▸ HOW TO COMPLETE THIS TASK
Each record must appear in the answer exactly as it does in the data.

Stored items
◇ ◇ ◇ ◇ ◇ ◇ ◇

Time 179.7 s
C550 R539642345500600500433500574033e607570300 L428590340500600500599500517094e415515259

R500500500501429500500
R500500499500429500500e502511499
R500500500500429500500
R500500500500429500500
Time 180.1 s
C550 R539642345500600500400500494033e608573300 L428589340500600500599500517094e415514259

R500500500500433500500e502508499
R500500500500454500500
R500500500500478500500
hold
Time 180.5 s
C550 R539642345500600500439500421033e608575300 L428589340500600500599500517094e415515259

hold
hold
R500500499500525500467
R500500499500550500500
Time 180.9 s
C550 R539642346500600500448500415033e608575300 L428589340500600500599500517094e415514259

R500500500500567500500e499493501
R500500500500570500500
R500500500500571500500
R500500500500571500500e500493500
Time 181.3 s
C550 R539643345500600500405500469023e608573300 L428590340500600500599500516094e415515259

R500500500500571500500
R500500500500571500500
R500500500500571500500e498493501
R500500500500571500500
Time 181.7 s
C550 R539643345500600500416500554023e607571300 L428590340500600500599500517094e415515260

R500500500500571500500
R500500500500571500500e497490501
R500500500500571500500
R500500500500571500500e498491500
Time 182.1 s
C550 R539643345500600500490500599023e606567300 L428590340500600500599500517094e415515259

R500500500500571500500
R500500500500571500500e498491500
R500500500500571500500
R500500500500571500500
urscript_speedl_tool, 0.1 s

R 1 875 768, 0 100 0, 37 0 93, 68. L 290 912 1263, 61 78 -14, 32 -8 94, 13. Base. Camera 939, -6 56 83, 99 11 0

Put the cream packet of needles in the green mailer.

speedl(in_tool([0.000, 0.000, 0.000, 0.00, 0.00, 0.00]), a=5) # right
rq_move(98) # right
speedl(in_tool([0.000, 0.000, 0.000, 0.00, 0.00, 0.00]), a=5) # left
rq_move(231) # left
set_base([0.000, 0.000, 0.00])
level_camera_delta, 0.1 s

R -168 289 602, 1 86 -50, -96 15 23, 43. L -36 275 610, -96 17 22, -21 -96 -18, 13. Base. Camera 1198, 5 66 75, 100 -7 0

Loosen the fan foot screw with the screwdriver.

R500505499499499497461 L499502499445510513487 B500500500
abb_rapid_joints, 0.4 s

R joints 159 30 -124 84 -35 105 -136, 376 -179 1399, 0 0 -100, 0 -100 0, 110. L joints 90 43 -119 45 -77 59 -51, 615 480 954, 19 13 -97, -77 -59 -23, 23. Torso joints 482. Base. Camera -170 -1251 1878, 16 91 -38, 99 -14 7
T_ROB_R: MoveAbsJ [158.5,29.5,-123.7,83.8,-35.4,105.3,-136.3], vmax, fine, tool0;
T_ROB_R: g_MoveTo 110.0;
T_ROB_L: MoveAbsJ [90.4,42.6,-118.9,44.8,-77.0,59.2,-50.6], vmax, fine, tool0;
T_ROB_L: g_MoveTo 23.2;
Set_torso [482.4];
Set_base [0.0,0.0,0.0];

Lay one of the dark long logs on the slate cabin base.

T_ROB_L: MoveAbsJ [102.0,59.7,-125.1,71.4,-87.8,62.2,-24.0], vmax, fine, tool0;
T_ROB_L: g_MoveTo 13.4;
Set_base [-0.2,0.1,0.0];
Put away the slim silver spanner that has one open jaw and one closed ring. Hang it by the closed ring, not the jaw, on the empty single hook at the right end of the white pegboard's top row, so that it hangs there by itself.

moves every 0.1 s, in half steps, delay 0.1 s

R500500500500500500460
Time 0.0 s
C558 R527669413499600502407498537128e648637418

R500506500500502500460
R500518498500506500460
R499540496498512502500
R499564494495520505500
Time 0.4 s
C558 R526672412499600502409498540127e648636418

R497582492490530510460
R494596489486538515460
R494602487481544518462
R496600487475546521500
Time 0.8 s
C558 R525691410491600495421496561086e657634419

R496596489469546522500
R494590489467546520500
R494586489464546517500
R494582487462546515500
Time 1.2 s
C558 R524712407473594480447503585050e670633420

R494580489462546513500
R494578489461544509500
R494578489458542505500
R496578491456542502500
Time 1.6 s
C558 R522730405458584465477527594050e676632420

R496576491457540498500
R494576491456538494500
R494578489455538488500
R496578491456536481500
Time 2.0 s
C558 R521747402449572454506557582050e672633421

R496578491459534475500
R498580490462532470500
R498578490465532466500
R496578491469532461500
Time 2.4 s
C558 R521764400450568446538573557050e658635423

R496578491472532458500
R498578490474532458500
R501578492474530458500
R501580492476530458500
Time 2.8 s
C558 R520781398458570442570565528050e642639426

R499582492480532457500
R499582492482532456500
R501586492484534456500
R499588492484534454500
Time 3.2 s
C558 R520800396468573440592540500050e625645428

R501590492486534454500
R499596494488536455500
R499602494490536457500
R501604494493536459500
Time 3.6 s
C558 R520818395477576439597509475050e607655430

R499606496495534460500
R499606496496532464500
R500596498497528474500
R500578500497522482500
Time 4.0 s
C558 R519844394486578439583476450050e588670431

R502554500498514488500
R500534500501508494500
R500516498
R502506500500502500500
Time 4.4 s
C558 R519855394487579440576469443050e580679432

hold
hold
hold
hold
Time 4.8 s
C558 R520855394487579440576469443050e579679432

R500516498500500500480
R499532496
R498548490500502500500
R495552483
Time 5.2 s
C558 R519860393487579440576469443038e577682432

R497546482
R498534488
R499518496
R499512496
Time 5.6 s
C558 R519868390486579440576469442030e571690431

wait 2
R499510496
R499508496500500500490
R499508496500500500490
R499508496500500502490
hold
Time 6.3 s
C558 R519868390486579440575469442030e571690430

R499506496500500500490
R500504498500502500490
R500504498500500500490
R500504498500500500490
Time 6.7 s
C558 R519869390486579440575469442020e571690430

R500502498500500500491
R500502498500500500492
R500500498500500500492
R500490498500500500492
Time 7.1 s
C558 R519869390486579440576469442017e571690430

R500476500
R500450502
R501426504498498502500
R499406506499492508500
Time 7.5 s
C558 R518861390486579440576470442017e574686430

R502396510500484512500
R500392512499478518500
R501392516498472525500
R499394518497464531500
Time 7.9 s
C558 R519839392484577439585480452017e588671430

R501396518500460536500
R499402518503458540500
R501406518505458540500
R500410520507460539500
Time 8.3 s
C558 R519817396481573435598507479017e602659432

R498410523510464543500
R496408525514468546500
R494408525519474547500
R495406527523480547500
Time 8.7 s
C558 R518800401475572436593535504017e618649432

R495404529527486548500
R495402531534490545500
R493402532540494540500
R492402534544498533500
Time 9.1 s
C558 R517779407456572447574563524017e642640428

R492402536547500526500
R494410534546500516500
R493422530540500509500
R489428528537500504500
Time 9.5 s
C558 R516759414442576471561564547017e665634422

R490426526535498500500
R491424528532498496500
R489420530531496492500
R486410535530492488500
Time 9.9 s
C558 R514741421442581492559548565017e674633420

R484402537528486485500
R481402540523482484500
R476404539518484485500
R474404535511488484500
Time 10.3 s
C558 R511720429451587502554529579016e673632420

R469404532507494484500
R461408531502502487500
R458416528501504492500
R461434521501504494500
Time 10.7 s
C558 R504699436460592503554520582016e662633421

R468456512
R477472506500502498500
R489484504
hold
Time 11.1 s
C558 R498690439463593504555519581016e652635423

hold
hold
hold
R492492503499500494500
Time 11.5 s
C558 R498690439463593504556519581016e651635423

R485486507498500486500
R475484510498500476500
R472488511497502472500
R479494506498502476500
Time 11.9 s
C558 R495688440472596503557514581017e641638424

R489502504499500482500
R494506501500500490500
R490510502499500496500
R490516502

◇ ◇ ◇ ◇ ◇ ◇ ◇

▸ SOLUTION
Time 179.7 s
C550 R539642345500600500433500574033e607570300 L428590340500600500599500517094e415515259

R500500500501429500500
R500500499500429500500e502511499
R500500500500429500500
R500500500500429500500
Time 180.1 s
C550 R539642345500600500400500494033e608573300 L428589340500600500599500517094e415514259

R500500500500433500500e502508499
R500500500500454500500
R500500500500478500500
hold
Time 180.5 s
C550 R539642345500600500439500421033e608575300 L428589340500600500599500517094e415515259

hold
hold
R500500499500525500467
R500500499500550500500
Time 180.9 s
C550 R539642346500600500448500415033e608575300 L428589340500600500599500517094e415514259

R500500500500567500500e499493501
R500500500500570500500
R500500500500571500500
R500500500500571500500e500493500
Time 181.3 s
C550 R539643345500600500405500469023e608573300 L428590340500600500599500516094e415515259

R500500500500571500500
R500500500500571500500
R500500500500571500500e498493501
R500500500500571500500
Time 181.7 s
C550 R539643345500600500416500554023e607571300 L428590340500600500599500517094e415515260

R500500500500571500500
R500500500500571500500e497490501
R500500500500571500500
R500500500500571500500e498491500
Time 182.1 s
C550 R539643345500600500490500599023e606567300 L428590340500600500599500517094e415515259

R500500500500571500500
R500500500500571500500e498491500
R500500500500571500500
R500500500500571500500
urscript_speedl_tool, 0.1 s

R 1 875 768, 0 100 0, 37 0 93, 68. L 290 912 1263, 61 78 -14, 32 -8 94, 13. Base. Camera 939, -6 56 83, 99 11 0

Put the cream packet of needles in the green mailer.

speedl(in_tool([0.000, 0.000, 0.000, 0.00, 0.00, 0.00]), a=5) # right
rq_move(98) # right
speedl(in_tool([0.000, 0.000, 0.000, 0.00, 0.00, 0.00]), a=5) # left
rq_move(231) # left
set_base([0.000, 0.000, 0.00])
level_camera_delta, 0.1 s

R -168 289 602, 1 86 -50, -96 15 23, 43. L -36 275 610, -96 17 22, -21 -96 -18, 13. Base. Camera 1198, 5 66 75, 100 -7 0

Loosen the fan foot screw with the screwdriver.

R500505499499499497461 L499502499445510513487 B500500500
abb_rapid_joints, 0.4 s

R joints 159 30 -124 84 -35 105 -136, 376 -179 1399, 0 0 -100, 0 -100 0, 110. L joints 90 43 -119 45 -77 59 -51, 615 480 954, 19 13 -97, -77 -59 -23, 23. Torso joints 482. Base. Camera -170 -1251 1878, 16 91 -38, 99 -14 7
T_ROB_R: MoveAbsJ [158.5,29.5,-123.7,83.8,-35.4,105.3,-136.3], vmax, fine, tool0;
T_ROB_R: g_MoveTo 110.0;
T_ROB_L: MoveAbsJ [90.4,42.6,-118.9,44.8,-77.0,59.2,-50.6], vmax, fine, tool0;
T_ROB_L: g_MoveTo 23.2;
Set_torso [482.4];
Set_base [0.0,0.0,0.0];

Lay one of the dark long logs on the slate cabin base.

T_ROB_L: MoveAbsJ [102.0,59.7,-125.1,71.4,-87.8,62.2,-24.0], vmax, fine, tool0;
T_ROB_L: g_MoveTo 13.4;
Set_base [-0.2,0.1,0.0];
Put away the slim silver spanner that has one open jaw and one closed ring. Hang it by the closed ring, not the jaw, on the empty single hook at the right end of the white pegboard's top row, so that it hangs there by itself.

moves every 0.1 s, in half steps, delay 0.1 s

R500500500500500500460
Time 0.0 s
C558 R527669413499600502407498537128e648637418

R500506500500502500460
R500518498500506500460
R499540496498512502500
R499564494495520505500
Time 0.4 s
C558 R526672412499600502409498540127e648636418

R497582492490530510460
R494596489486538515460
R494602487481544518462
R496600487475546521500
Time 0.8 s
C558 R525691410491600495421496561086e657634419

R496596489469546522500
R494590489467546520500
R494586489464546517500
R494582487462546515500
Time 1.2 s
C558 R524712407473594480447503585050e670633420

R494580489462546513500
R494578489461544509500
R494578489458542505500
R496578491456542502500
Time 1.6 s
C558 R522730405458584465477527594050e676632420

R496576491457540498500
R494576491456538494500
R494578489455538488500
R496578491456536481500
Time 2.0 s
C558 R521747402449572454506557582050e672633421

R496578491459534475500
R498580490462532470500
R498578490465532466500
R496578491469532461500
Time 2.4 s
C558 R521764400450568446538573557050e658635423

R496578491472532458500
R498578490474532458500
R501578492474530458500
R501580492476530458500
Time 2.8 s
C558 R520781398458570442570565528050e642639426

R499582492480532457500
R499582492482532456500
R501586492484534456500
R499588492484534454500
Time 3.2 s
C558 R520800396468573440592540500050e625645428

R501590492486534454500
R499596494488536455500
R499602494490536457500
R501604494493536459500
Time 3.6 s
C558 R520818395477576439597509475050e607655430

R499606496495534460500
R499606496496532464500
R500596498497528474500
R500578500497522482500
Time 4.0 s
C558 R519844394486578439583476450050e588670431

R502554500498514488500
R500534500501508494500
R500516498
R502506500500502500500
Time 4.4 s
C558 R519855394487579440576469443050e580679432

hold
hold
hold
hold
Time 4.8 s
C558 R520855394487579440576469443050e579679432

R500516498500500500480
R499532496
R498548490500502500500
R495552483
Time 5.2 s
C558 R519860393487579440576469443038e577682432

R497546482
R498534488
R499518496
R499512496
Time 5.6 s
C558 R519868390486579440576469442030e571690431

wait 2
R499510496
R499508496500500500490
R499508496500500500490
R499508496500500502490
hold
Time 6.3 s
C558 R519868390486579440575469442030e571690430

R499506496500500500490
R500504498500502500490
R500504498500500500490
R500504498500500500490
Time 6.7 s
C558 R519869390486579440575469442020e571690430

R500502498500500500491
R500502498500500500492
R500500498500500500492
R500490498500500500492
Time 7.1 s
C558 R519869390486579440576469442017e571690430

R500476500
R500450502
R501426504498498502500
R499406506499492508500
Time 7.5 s
C558 R518861390486579440576470442017e574686430

R502396510500484512500
R500392512499478518500
R501392516498472525500
R499394518497464531500
Time 7.9 s
C558 R519839392484577439585480452017e588671430

R501396518500460536500
R499402518503458540500
R501406518505458540500
R500410520507460539500
Time 8.3 s
C558 R519817396481573435598507479017e602659432

R498410523510464543500
R496408525514468546500
R494408525519474547500
R495406527523480547500
Time 8.7 s
C558 R518800401475572436593535504017e618649432

R495404529527486548500
R495402531534490545500
R493402532540494540500
R492402534544498533500
Time 9.1 s
C558 R517779407456572447574563524017e642640428

R492402536547500526500
R494410534546500516500
R493422530540500509500
R489428528537500504500
Time 9.5 s
C558 R516759414442576471561564547017e665634422

R490426526535498500500
R491424528532498496500
R489420530531496492500
R486410535530492488500
Time 9.9 s
C558 R514741421442581492559548565017e674633420

R484402537528486485500
R481402540523482484500
R476404539518484485500
R474404535511488484500
Time 10.3 s
C558 R511720429451587502554529579016e673632420

R469404532507494484500
R461408531502502487500
R458416528501504492500
R461434521501504494500
Time 10.7 s
C558 R504699436460592503554520582016e662633421

R468456512
R477472506500502498500
R489484504
hold
Time 11.1 s
C558 R498690439463593504555519581016e652635423

hold
hold
hold
R492492503499500494500
Time 11.5 s
C558 R498690439463593504556519581016e651635423

R485486507498500486500
R475484510498500476500
R472488511497502472500
R479494506498502476500
Time 11.9 s
C558 R495688440472596503557514581017e641638424

R489502504499500482500
R494506501500500490500
R490510502499500496500
R490516502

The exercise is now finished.